How is single-slit diffraction different from Young's double-slit interference?

In diffraction, a sinθ = nλ gives the minima of a single slit of width a, the fringes are unequally spaced and the central band is twice as wide. In YDSE, d sinθ = nλ gives the maxima for slit separation d, and the bright fringes are equally spaced and of equal width.

Why does diffraction set a limit on the resolution of optical instruments?

Because every aperture spreads light into a diffraction pattern of finite angular width, the images of two close objects overlap and cannot be separated indefinitely. The ability of microscopes and telescopes to distinguish very close objects is therefore set by the wavelength of light.

Diffraction of Light — NEET Physics

What Diffraction Is

When light passes through a very narrow aperture or falls on an obstacle of very small dimensions, the law of rectilinear propagation is violated. At the edges, light bends into the region of the geometrical shadow. This bending of light around the edges of an obstacle is known as diffraction. If we look closely at the shadow cast by an opaque object, close to the region of geometrical shadow there are alternate dark and bright regions, just as in interference.

Diffraction is a general characteristic exhibited by all types of waves — sound waves, light waves, water waves or matter waves. Since the wavelength of light is much smaller than the dimensions of most obstacles, we do not encounter diffraction effects of light in everyday observation; light therefore appears to travel in straight lines. To observe diffraction the size of the aperture should be of the order of the wavelength of the incident wave, and the screen should be many times farther away than the aperture is wide.

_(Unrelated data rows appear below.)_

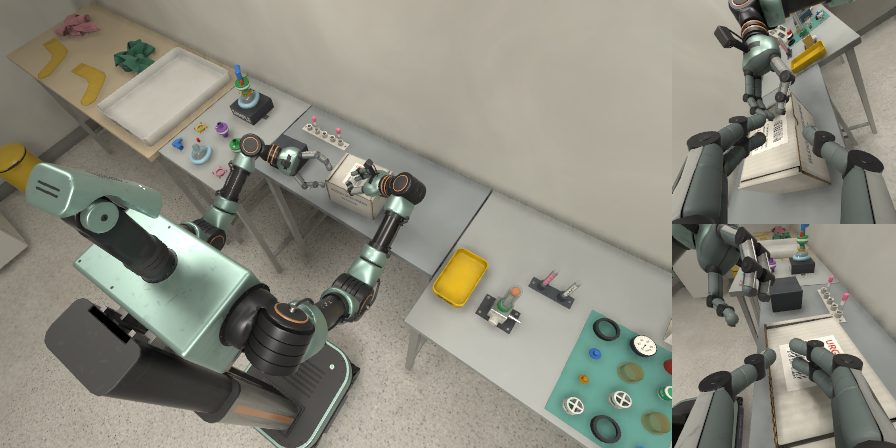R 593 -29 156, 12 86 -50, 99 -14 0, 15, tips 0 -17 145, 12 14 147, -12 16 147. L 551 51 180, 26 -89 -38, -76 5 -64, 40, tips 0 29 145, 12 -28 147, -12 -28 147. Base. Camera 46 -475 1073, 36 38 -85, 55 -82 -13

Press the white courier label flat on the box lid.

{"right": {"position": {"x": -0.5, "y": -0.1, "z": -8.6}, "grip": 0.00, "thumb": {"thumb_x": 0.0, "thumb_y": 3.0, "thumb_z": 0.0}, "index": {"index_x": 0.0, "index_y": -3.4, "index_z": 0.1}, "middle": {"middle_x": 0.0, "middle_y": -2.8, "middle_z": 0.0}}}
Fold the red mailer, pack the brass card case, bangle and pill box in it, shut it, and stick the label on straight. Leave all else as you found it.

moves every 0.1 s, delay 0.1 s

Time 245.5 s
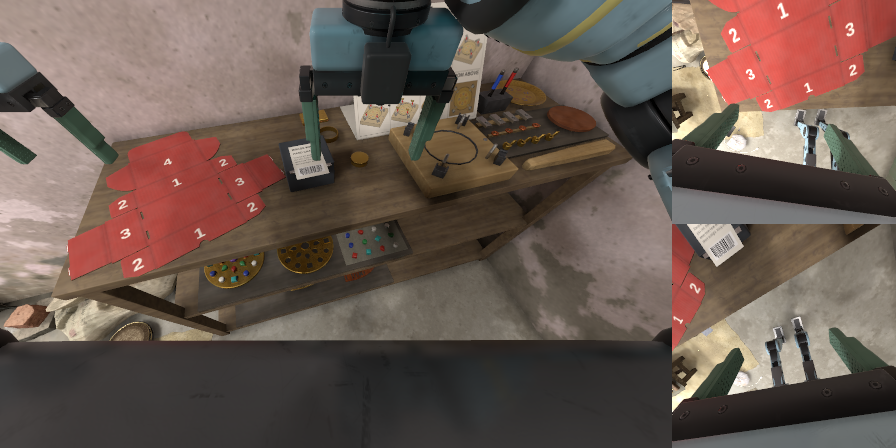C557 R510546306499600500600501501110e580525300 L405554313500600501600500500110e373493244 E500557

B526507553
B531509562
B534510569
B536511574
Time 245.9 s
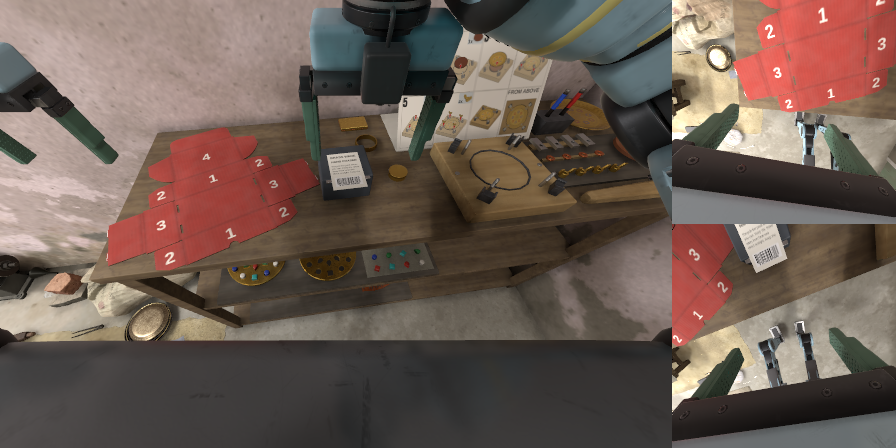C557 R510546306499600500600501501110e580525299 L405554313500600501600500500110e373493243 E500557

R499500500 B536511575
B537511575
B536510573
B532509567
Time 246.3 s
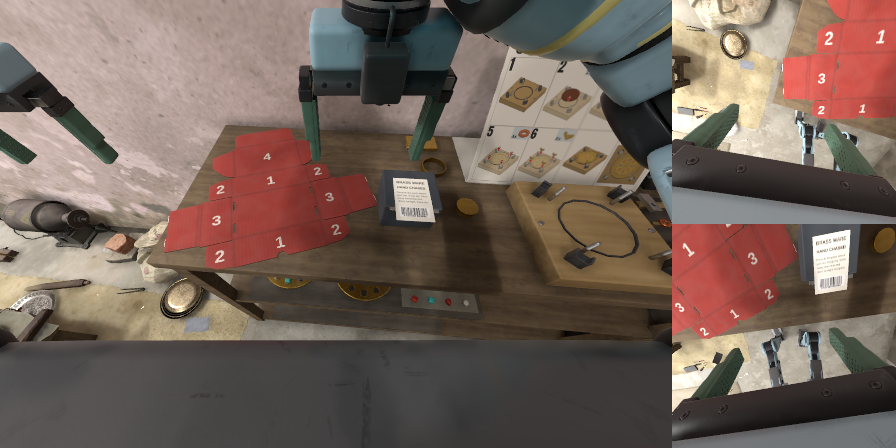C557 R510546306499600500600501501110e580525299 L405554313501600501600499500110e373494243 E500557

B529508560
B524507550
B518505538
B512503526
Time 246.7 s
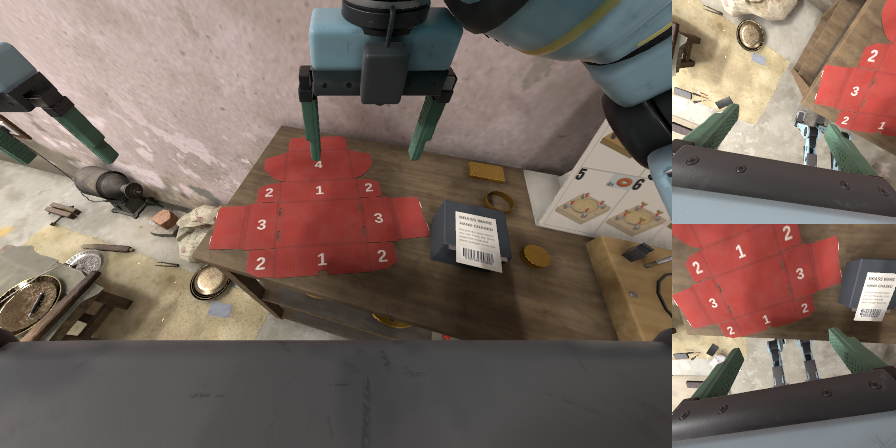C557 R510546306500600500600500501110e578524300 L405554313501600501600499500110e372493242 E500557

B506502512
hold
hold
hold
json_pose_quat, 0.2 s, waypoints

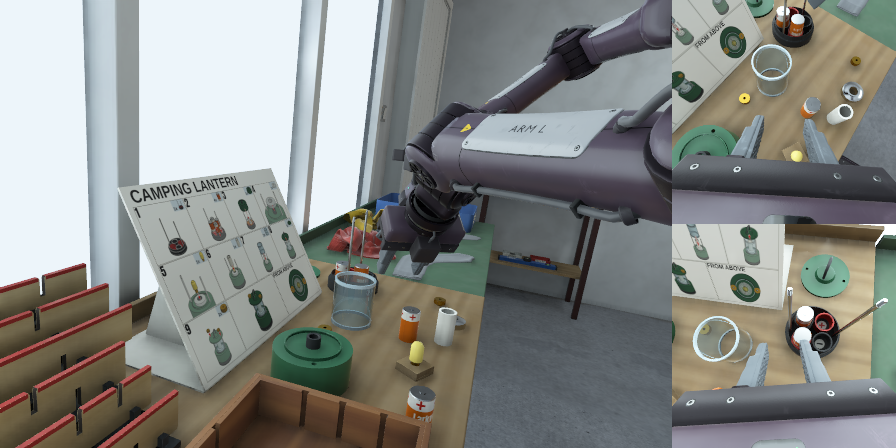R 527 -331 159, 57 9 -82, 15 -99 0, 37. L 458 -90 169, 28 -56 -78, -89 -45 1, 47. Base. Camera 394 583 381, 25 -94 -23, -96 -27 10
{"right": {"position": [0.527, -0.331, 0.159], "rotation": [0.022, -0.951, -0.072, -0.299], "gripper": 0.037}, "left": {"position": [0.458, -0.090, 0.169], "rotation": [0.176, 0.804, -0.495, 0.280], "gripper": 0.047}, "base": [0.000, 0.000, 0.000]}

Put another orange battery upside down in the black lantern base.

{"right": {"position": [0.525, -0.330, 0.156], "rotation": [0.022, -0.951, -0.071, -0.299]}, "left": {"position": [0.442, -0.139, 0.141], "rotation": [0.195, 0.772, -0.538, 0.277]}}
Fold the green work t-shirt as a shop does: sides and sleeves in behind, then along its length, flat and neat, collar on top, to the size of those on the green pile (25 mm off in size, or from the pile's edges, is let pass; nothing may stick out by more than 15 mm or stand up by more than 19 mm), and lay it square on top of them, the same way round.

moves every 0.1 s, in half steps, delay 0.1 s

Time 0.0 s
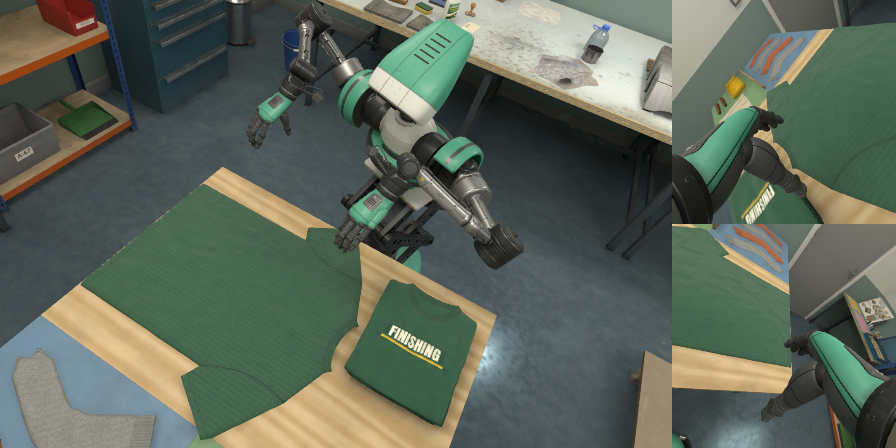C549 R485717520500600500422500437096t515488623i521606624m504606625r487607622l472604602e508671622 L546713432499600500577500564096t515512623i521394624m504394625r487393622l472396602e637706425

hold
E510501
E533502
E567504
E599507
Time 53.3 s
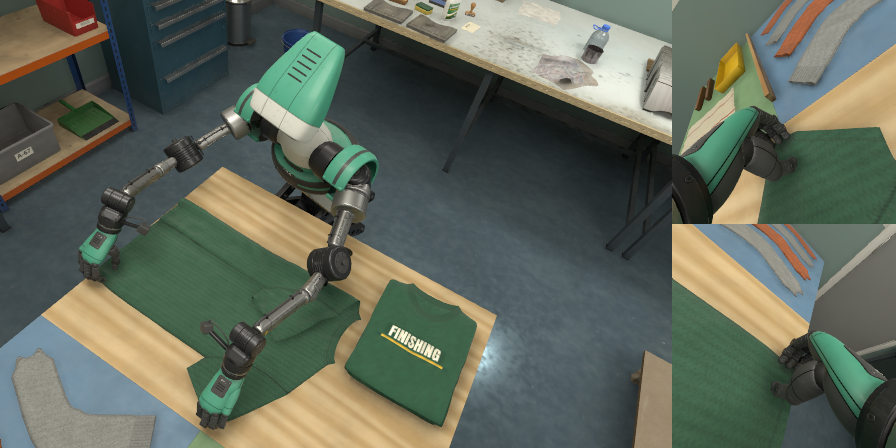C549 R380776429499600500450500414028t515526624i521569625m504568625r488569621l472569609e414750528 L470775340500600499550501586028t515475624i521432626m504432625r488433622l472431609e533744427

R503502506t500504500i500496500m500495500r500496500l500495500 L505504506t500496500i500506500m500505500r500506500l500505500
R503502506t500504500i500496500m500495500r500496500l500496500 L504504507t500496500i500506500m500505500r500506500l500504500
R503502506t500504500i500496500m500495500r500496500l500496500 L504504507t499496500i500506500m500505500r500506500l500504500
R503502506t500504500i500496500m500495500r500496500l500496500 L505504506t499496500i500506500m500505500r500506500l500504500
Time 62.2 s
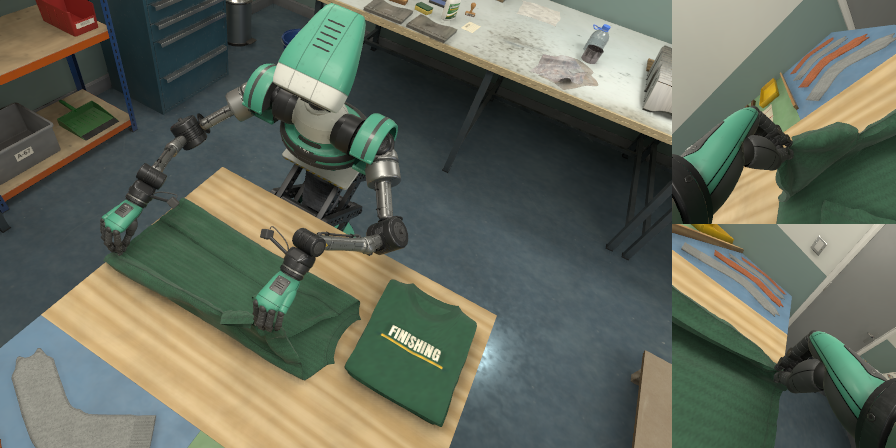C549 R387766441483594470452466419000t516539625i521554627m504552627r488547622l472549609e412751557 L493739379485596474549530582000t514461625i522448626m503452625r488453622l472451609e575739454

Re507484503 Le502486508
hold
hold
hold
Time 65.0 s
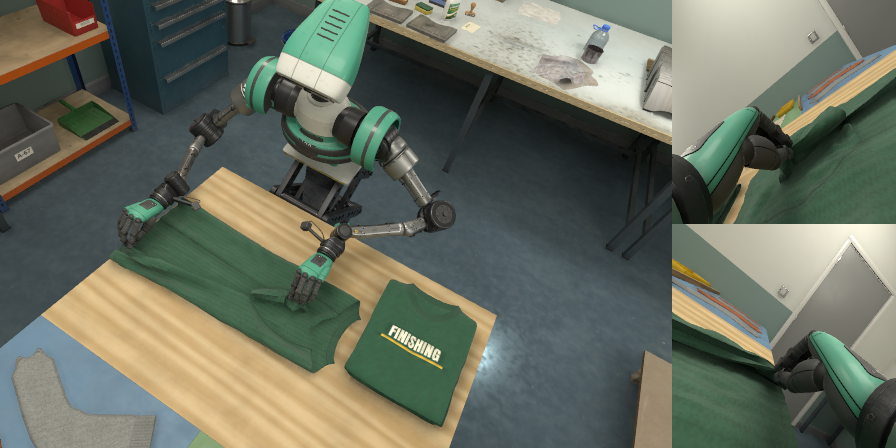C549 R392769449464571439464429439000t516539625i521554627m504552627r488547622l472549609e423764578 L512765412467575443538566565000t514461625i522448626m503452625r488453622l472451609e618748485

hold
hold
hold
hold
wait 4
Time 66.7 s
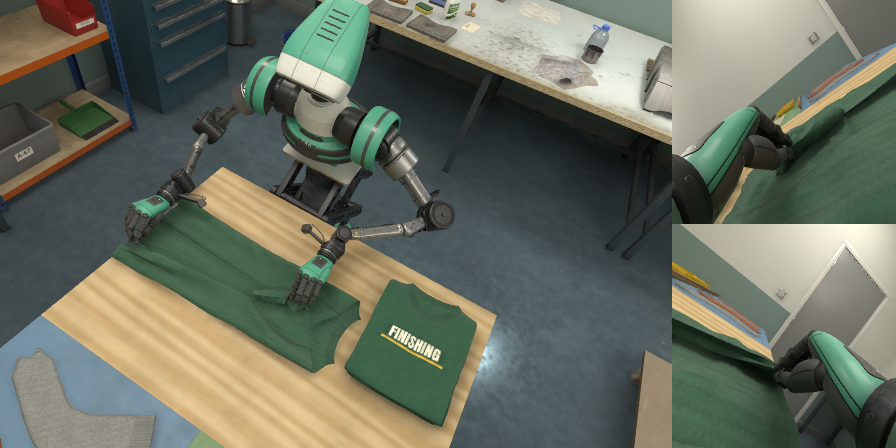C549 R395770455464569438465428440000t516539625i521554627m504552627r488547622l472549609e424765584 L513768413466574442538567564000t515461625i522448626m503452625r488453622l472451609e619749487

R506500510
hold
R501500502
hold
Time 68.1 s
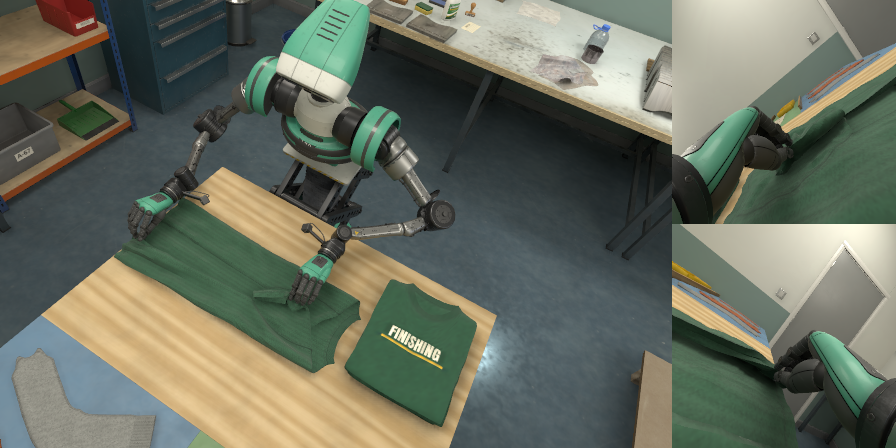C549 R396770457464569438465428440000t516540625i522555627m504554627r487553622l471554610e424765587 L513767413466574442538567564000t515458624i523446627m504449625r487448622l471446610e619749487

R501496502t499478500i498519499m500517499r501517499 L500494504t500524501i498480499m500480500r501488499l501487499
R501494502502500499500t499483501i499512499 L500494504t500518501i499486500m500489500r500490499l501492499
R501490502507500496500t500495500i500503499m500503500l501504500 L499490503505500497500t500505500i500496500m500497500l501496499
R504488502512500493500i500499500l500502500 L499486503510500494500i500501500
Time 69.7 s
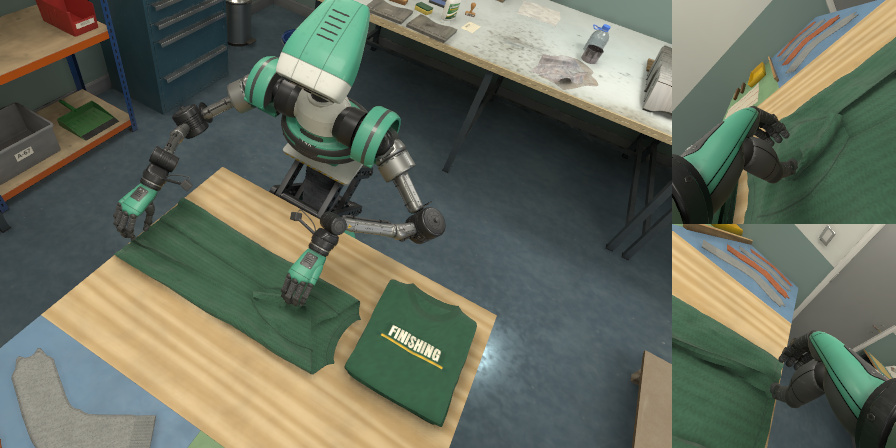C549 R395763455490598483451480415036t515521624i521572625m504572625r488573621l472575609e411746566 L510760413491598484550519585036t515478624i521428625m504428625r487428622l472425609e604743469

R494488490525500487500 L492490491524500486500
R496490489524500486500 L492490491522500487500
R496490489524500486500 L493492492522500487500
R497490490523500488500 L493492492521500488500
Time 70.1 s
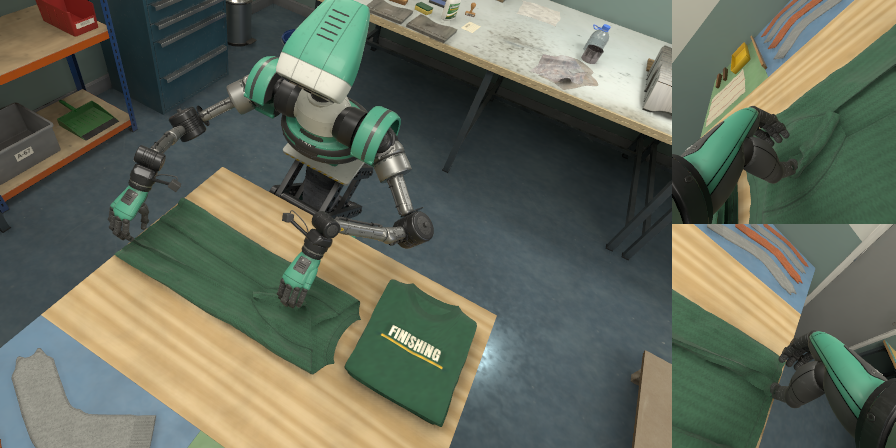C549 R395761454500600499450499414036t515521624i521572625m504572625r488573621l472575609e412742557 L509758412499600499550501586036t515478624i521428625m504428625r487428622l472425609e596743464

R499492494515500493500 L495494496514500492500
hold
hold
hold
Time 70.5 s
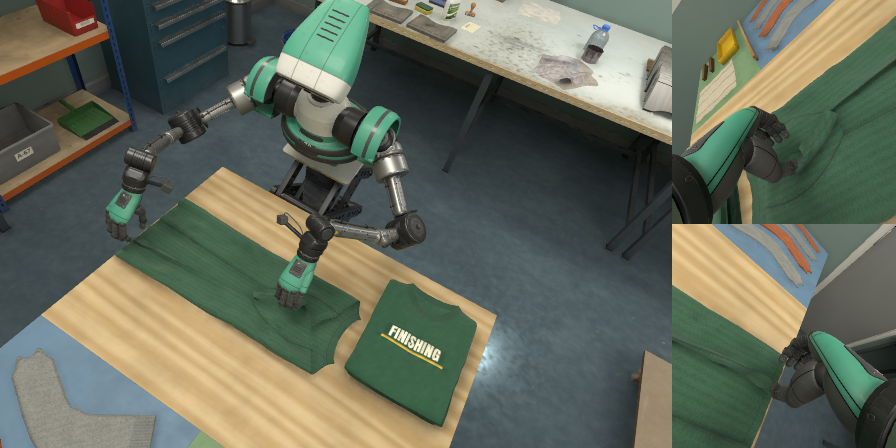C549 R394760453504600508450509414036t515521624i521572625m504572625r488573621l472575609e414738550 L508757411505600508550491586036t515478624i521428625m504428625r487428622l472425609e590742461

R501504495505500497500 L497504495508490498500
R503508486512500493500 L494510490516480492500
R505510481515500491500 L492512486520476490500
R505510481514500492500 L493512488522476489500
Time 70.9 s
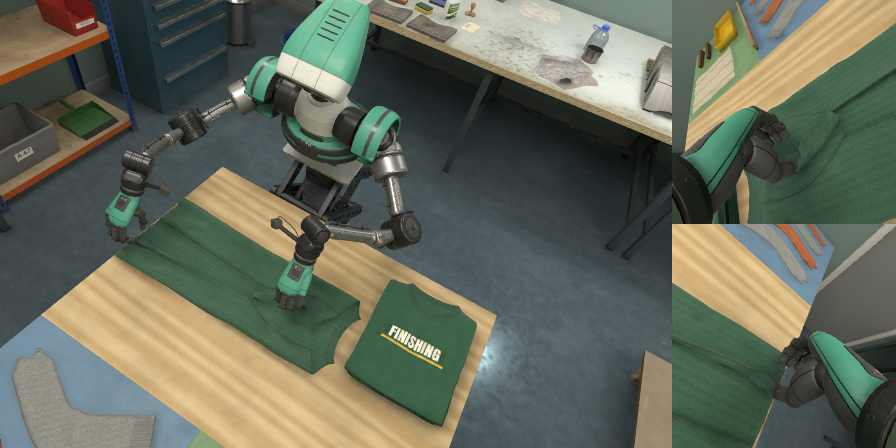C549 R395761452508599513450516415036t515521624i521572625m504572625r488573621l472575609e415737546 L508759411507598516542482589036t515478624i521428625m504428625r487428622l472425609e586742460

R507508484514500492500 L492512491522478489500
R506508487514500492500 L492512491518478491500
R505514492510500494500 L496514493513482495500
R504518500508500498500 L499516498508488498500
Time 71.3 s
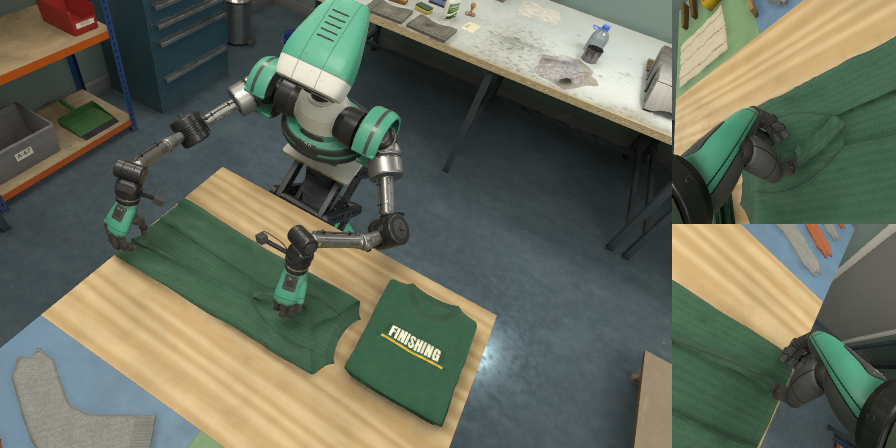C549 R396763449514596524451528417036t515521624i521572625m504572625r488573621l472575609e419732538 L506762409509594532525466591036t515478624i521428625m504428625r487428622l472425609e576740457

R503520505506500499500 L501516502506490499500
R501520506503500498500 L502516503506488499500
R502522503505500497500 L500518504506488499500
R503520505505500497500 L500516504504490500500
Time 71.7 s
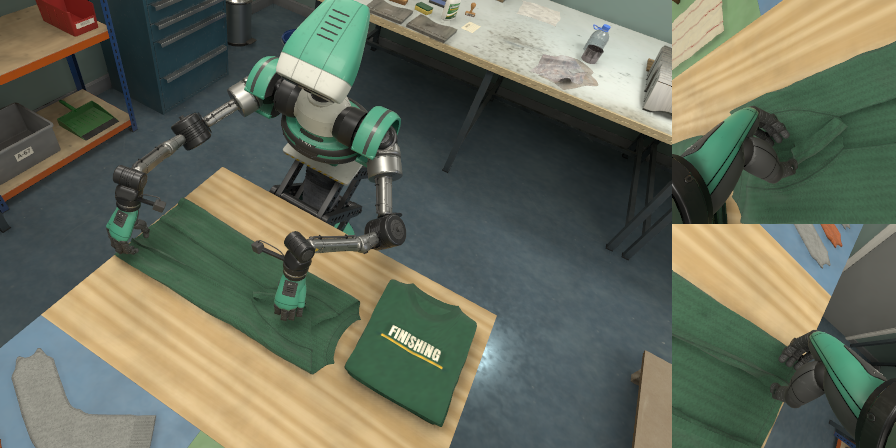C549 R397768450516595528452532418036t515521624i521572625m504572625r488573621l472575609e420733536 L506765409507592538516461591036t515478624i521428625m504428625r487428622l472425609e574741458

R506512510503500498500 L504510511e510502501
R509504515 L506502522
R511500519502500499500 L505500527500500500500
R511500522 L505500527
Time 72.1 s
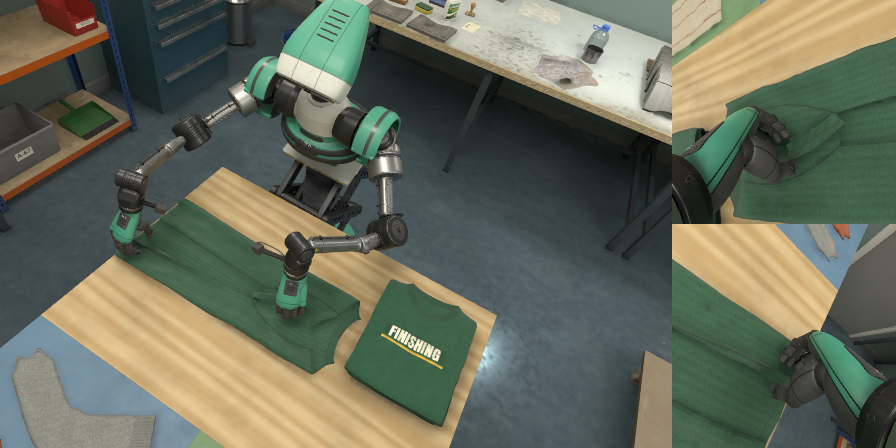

Diffraction is based on the Huygens–Fresnel principle: each unobstructed point of a wavefront acts as a source of secondary wavelets, and the disturbance at any point beyond the aperture is the superposition of all these wavelets, added with the correct phase differences. The phenomenon defines the limit of ray optics — the ability of microscopes and telescopes to distinguish very close objects is set by the wavelength of light.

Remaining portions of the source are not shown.